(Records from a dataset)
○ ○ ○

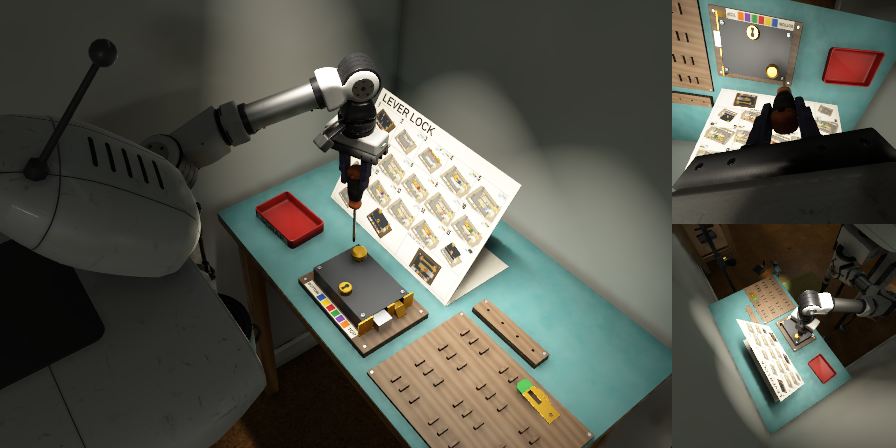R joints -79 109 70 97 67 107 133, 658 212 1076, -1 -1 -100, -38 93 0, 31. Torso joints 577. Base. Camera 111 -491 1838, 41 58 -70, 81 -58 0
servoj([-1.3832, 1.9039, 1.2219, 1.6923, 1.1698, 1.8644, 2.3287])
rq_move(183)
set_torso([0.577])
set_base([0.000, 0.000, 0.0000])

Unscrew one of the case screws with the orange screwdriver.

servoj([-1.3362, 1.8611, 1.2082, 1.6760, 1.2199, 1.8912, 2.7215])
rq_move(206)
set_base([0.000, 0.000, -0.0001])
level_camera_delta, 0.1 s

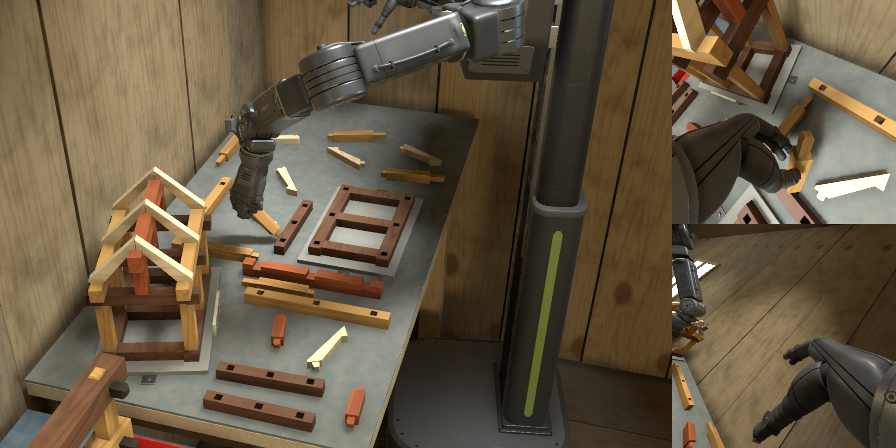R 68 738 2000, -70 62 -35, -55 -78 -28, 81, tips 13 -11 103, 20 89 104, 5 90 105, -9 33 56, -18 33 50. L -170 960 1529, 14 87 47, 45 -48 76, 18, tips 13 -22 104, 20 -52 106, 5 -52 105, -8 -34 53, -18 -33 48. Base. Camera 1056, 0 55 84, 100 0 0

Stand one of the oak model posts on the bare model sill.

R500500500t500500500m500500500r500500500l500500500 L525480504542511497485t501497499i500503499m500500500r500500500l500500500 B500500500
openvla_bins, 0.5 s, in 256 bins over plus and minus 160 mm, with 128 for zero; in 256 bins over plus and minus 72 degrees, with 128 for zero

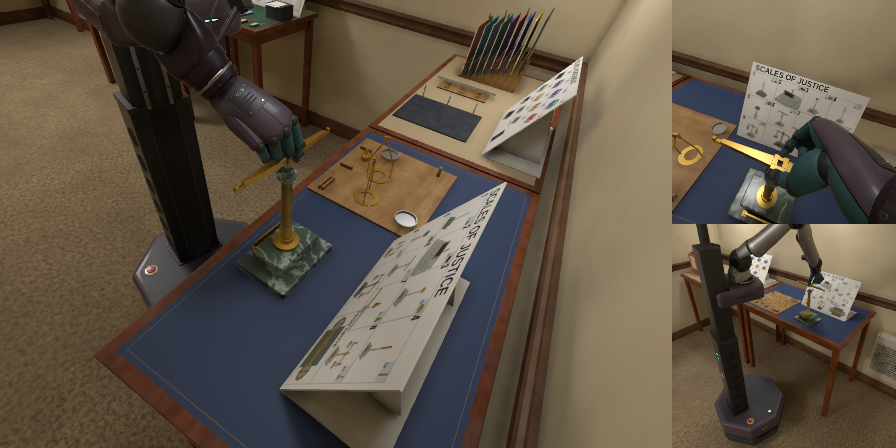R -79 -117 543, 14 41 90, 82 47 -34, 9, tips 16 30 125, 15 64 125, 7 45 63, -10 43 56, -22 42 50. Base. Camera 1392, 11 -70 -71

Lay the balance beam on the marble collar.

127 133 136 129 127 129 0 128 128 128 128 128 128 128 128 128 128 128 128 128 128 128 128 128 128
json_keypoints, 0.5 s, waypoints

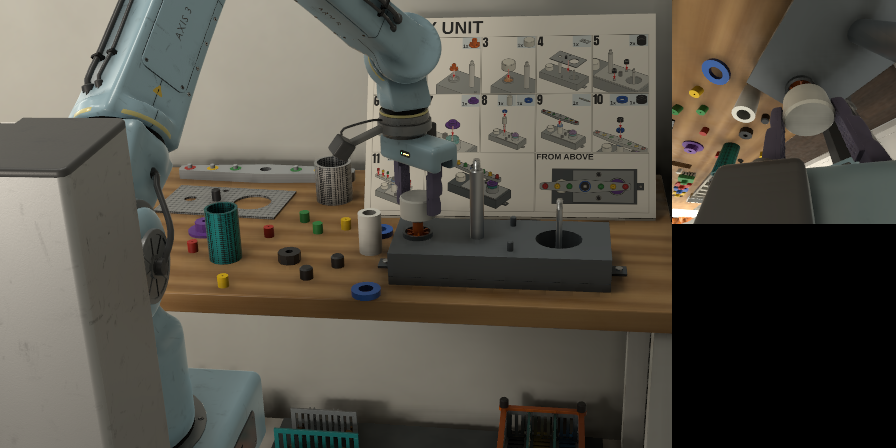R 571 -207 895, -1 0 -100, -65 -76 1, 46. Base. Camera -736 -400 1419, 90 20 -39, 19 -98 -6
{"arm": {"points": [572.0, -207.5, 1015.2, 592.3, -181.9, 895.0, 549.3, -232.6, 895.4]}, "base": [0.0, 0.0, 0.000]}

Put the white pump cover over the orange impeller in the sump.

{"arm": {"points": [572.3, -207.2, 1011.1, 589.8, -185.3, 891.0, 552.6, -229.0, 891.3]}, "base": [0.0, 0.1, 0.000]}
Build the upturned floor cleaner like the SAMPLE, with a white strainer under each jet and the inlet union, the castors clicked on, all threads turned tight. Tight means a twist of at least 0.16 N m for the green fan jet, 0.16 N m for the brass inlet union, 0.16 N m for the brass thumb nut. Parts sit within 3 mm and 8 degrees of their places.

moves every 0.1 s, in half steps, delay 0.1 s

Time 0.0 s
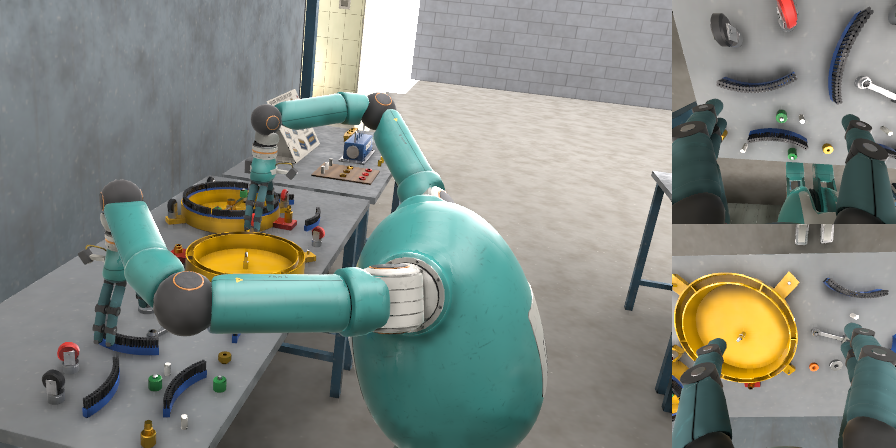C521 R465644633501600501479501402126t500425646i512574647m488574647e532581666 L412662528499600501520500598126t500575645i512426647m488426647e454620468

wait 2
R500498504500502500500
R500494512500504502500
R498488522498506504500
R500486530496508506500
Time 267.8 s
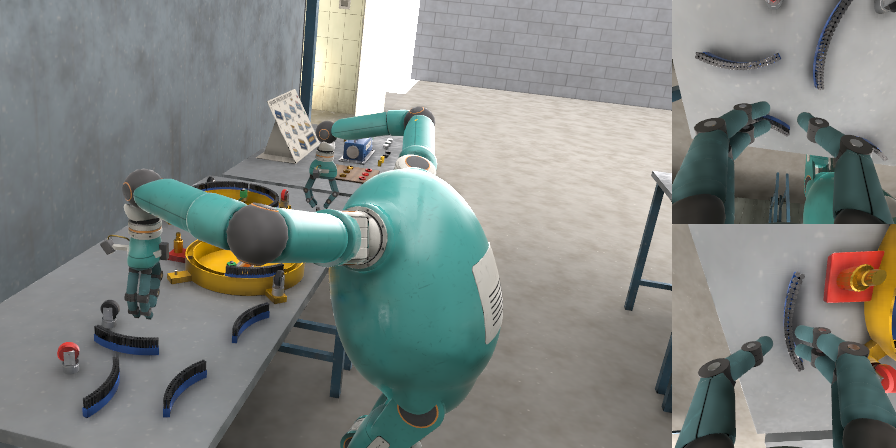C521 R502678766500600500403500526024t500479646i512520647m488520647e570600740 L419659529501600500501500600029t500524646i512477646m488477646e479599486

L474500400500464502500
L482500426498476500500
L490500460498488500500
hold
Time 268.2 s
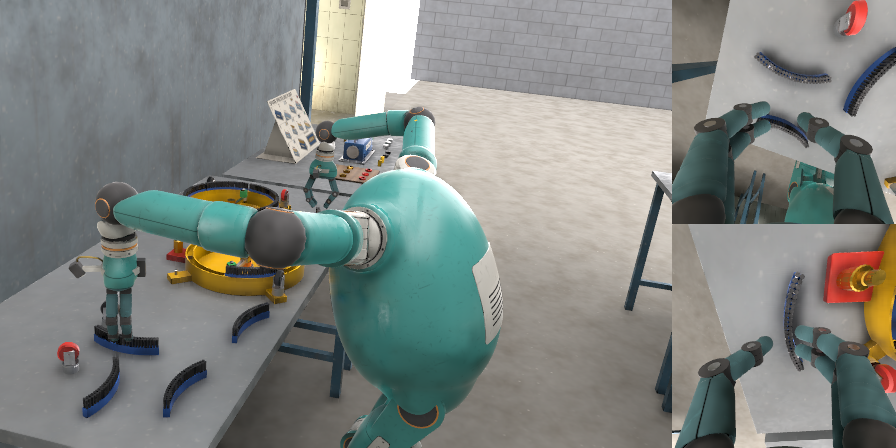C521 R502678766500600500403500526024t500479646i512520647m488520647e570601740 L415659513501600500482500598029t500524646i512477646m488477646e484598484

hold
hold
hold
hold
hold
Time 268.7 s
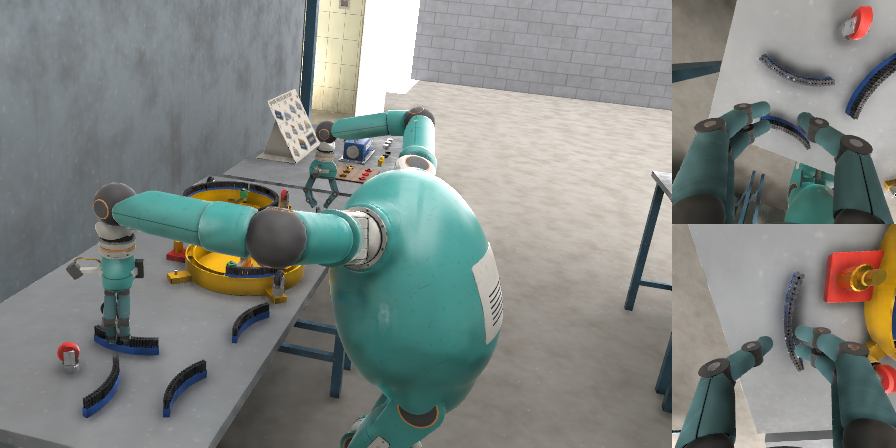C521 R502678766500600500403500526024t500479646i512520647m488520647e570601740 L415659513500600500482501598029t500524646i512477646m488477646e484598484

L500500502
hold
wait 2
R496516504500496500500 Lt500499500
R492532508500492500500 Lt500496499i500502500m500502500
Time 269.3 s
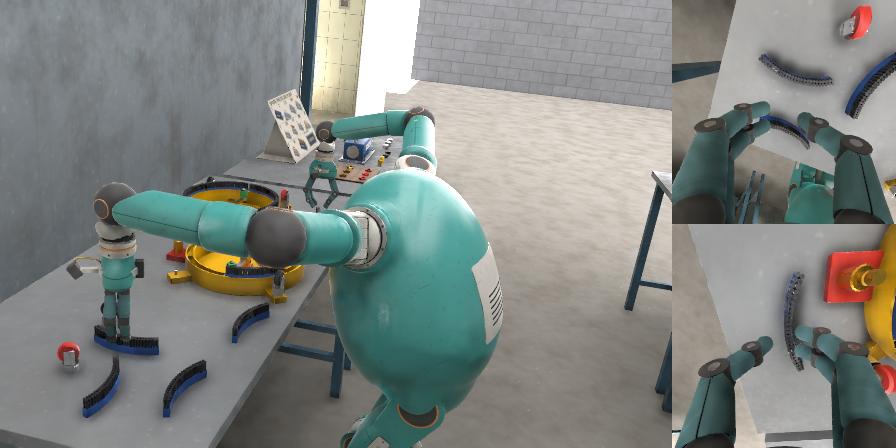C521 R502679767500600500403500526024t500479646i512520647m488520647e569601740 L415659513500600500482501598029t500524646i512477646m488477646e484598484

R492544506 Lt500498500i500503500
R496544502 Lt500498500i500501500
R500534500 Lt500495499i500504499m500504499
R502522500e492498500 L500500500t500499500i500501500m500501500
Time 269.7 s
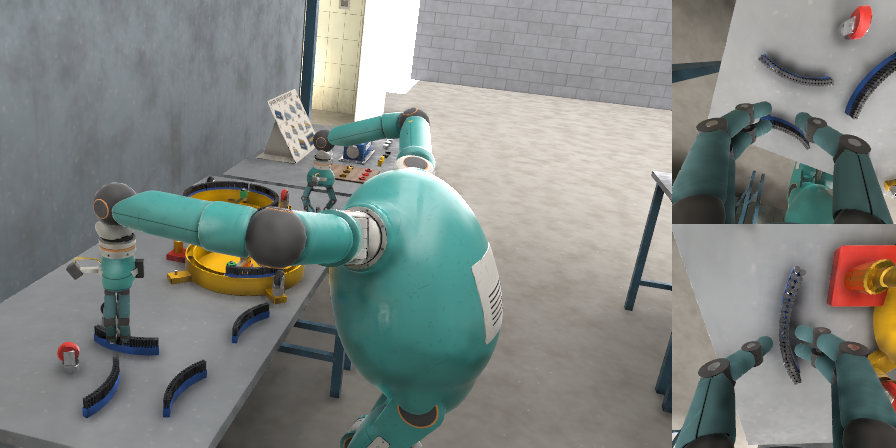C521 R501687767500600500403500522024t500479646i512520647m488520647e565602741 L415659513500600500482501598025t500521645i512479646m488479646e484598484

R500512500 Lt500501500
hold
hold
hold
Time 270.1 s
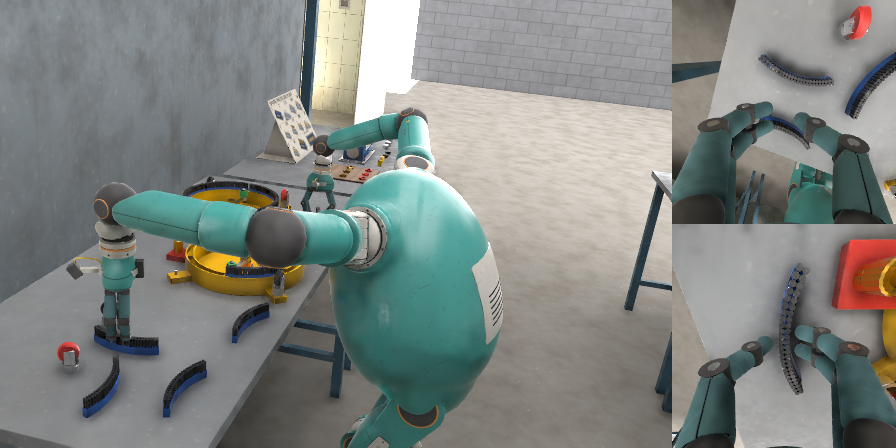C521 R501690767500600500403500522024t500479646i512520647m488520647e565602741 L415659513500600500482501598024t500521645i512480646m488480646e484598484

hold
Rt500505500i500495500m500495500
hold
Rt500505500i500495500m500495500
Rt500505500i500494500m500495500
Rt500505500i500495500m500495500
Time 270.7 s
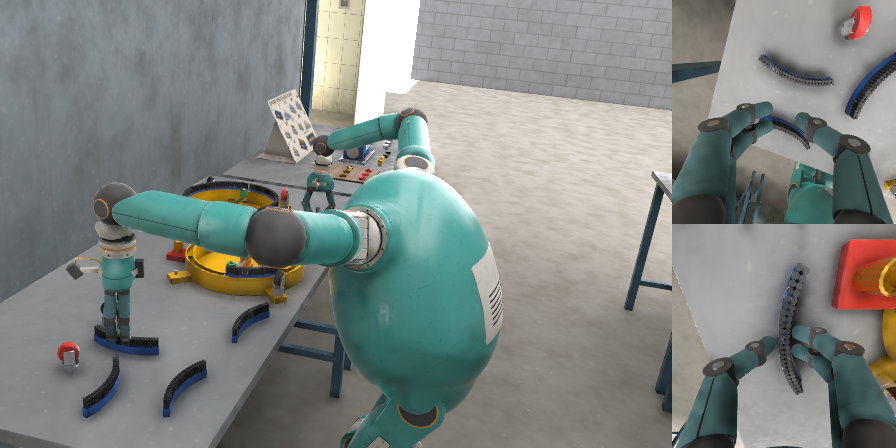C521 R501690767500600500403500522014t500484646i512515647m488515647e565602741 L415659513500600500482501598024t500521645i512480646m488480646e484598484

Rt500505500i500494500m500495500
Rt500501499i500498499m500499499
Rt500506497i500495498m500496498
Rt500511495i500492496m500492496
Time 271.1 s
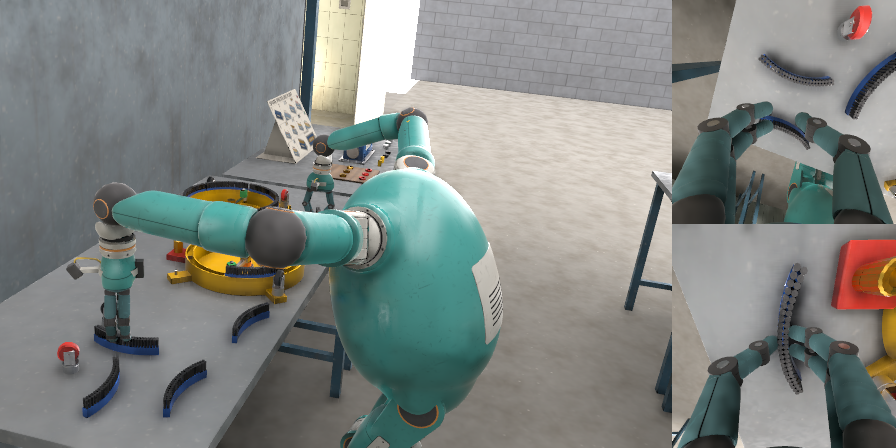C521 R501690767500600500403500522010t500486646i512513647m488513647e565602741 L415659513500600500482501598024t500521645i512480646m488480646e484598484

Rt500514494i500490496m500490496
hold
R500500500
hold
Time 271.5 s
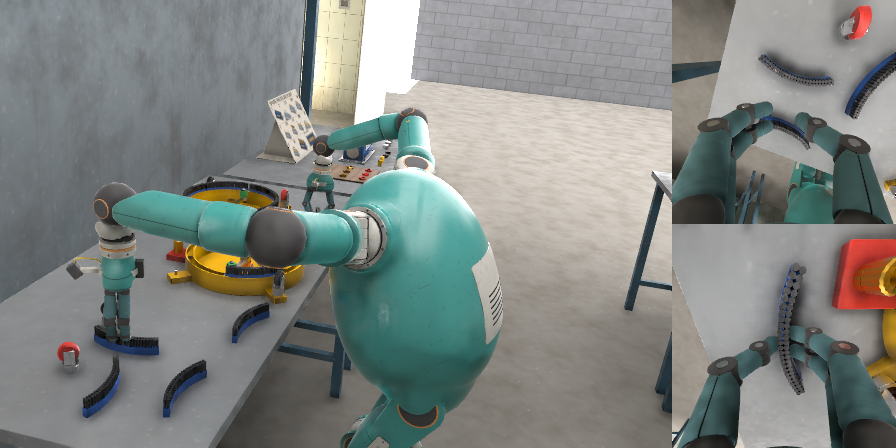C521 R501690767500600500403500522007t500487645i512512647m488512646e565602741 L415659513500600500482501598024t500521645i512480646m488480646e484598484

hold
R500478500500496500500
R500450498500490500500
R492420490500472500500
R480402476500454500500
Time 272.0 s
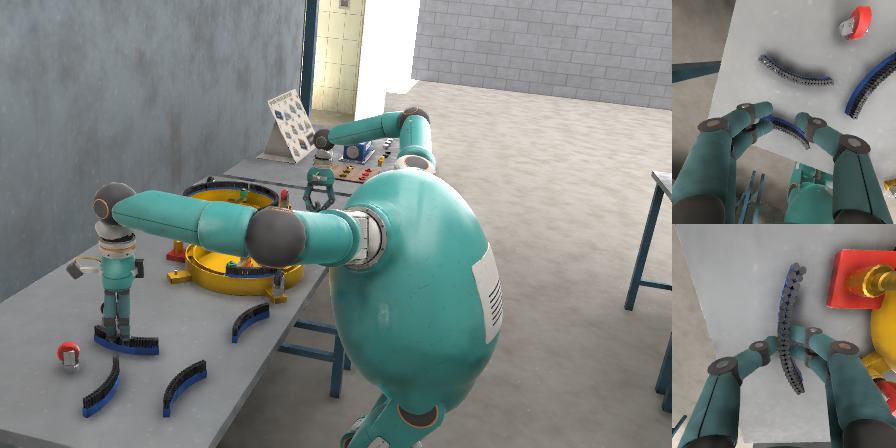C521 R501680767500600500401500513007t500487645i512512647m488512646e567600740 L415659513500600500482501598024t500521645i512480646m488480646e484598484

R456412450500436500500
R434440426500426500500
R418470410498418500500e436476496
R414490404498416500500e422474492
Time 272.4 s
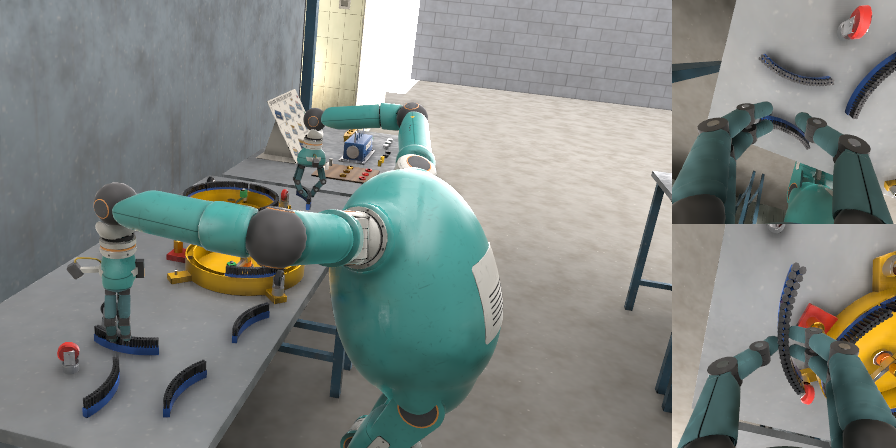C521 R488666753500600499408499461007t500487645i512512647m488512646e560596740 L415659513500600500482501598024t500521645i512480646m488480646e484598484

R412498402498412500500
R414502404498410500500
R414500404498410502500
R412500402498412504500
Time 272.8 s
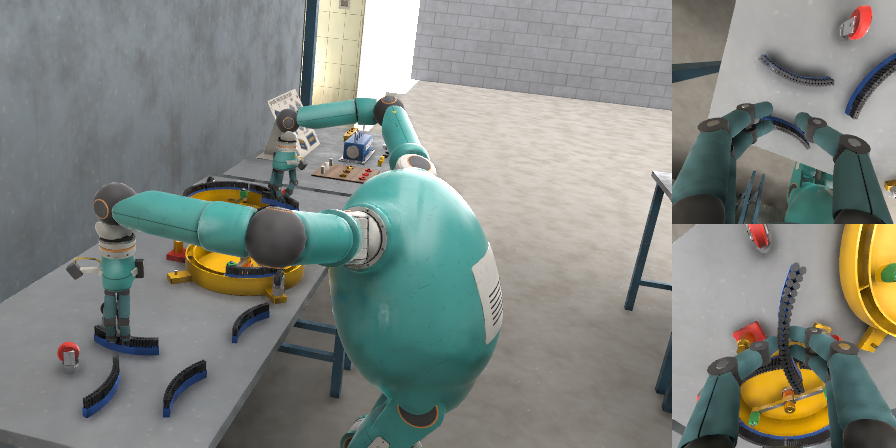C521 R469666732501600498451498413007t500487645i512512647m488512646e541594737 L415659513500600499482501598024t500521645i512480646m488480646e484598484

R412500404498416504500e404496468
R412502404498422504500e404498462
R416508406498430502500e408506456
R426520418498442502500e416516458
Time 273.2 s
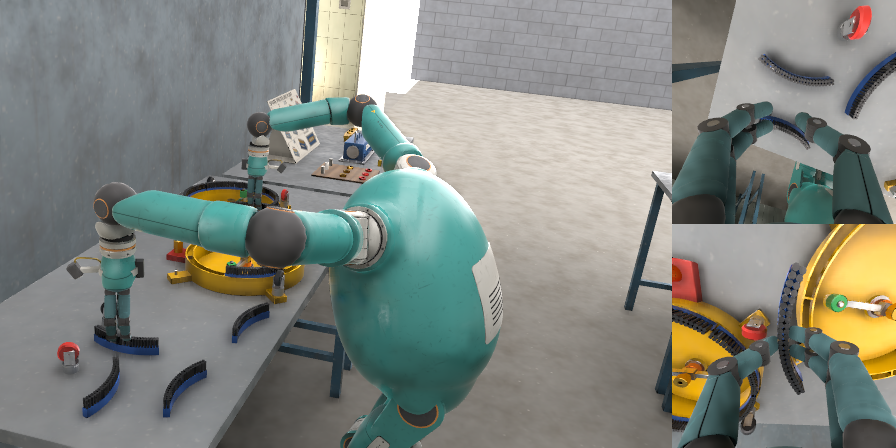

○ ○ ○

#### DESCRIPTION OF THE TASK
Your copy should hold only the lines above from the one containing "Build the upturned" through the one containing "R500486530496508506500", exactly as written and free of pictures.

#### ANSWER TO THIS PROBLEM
Build the upturned floor cleaner like the SAMPLE, with a white strainer under each jet and the inlet union, the castors clicked on, all threads turned tight. Tight means a twist of at least 0.16 N m for the green fan jet, 0.16 N m for the brass inlet union, 0.16 N m for the brass thumb nut. Parts sit within 3 mm and 8 degrees of their places.

moves every 0.1 s, in half steps, delay 0.1 s

Time 0.0 s
C521 R465644633501600501479501402126t500425646i512574647m488574647e532581666 L412662528499600501520500598126t500575645i512426647m488426647e454620468

wait 2
R500498504500502500500
R500494512500504502500
R498488522498506504500
R500486530496508506500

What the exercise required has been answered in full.